This project implements a autonomous robot control system using an ESP32 microcontroller. The robot features dual motor control, servo steering, and ultrasonic obstacle detection.

## Hardware Requirements

- ESP32 microcontroller

- 2 DC motors with H-bridge driver

- Servo motor

- HC-SR04 ultrasonic sensor

- Power supply

## Pin Configuration

```

Motors:

- IN1: GPIO18 (Motor 1)

- IN2: GPIO5

- IN3: GPIO15 (Motor 2) 

- IN4: GPIO2

- EN1: GPIO19 (PWM)

- EN2: GPIO21 (PWM)

Servo:

- SERVO: GPIO4 (PWM)

Ultrasonic Sensor:

- TRIG: GPIO12

- ECHO: GPIO14

```

## Features

- Basic movement controls (forward, backward, left, right)

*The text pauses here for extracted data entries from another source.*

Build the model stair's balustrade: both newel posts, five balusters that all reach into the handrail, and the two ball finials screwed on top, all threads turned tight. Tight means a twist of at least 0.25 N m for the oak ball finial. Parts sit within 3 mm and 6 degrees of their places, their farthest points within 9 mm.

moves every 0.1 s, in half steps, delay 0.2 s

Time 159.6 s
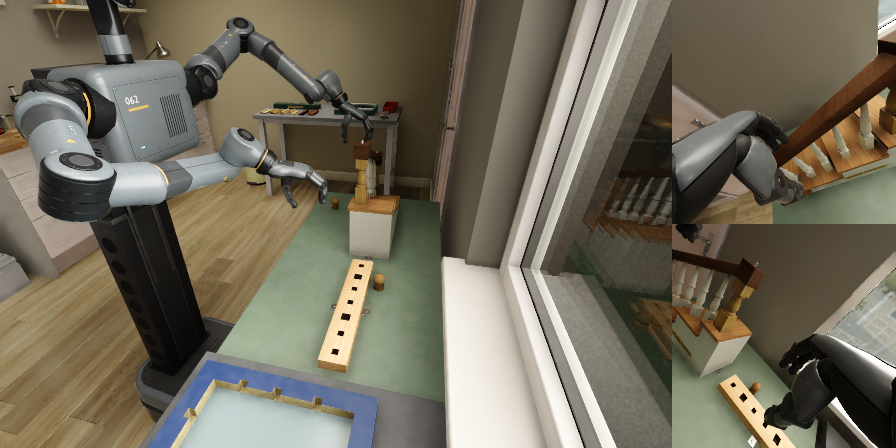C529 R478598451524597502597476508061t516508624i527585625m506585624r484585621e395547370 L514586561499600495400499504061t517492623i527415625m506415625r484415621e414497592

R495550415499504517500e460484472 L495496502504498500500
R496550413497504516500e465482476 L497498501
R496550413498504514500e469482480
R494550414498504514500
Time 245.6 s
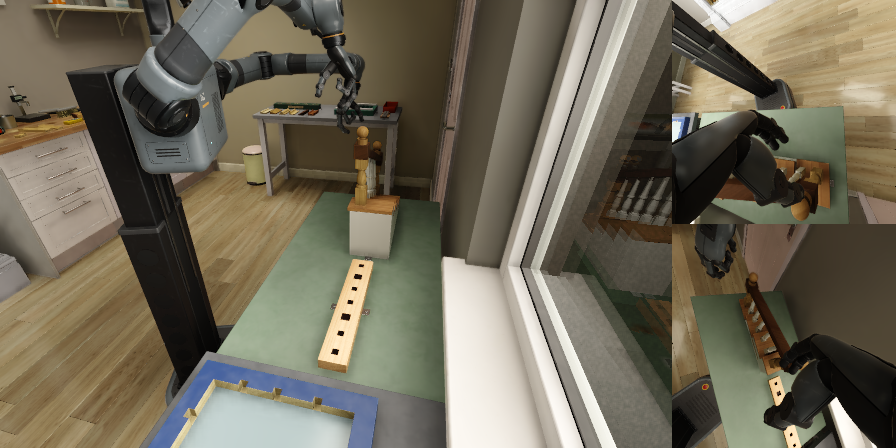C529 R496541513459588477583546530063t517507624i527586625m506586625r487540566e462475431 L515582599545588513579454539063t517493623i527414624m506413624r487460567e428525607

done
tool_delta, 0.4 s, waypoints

- **Enhanced Algorithm Features:**

  - Exponential Moving Average (EMA) filtering for smoother distance measurements

  - Median filtering for robust outlier rejection

  - Weighted path scoring that prefers forward direction

  - Path width estimation for better navigation decisions

  - Adaptive safe distance based on current speed

  - Proportional steering for smoother, more natural turns

  - Predictive obstacle avoidance using approach rate calculation

  - Adaptive servo sweep density based on obstacle proximity

- Intelligent obstacle detection and avoidance with multi-angle scanning

- Hardware initialization and validation

- Error handling and recovery with error threshold

- Speed control via PWM with differential turning

- Continuous servo scanning for improved obstacle detection

## Operation

The robot:

1. Initializes all hardware components (motors, servo, ultrasonic sensor)

2. Continuously sweeps the servo between 45° and 135° with adaptive step size:

   - Slower, denser scanning (2° steps) when obstacles are close (< 50cm)

   - Normal scanning (3° steps) at medium distances (50-100cm)

   - Faster scanning (5° steps) when path is clear (> 100cm)

3. Takes 3 distance readings per measurement with advanced filtering:

   - Uses median of readings for outlier rejection

   - Applies Exponential Moving Average (EMA) for smoothing

   - Validates readings within HC-SR04 range (2-400cm)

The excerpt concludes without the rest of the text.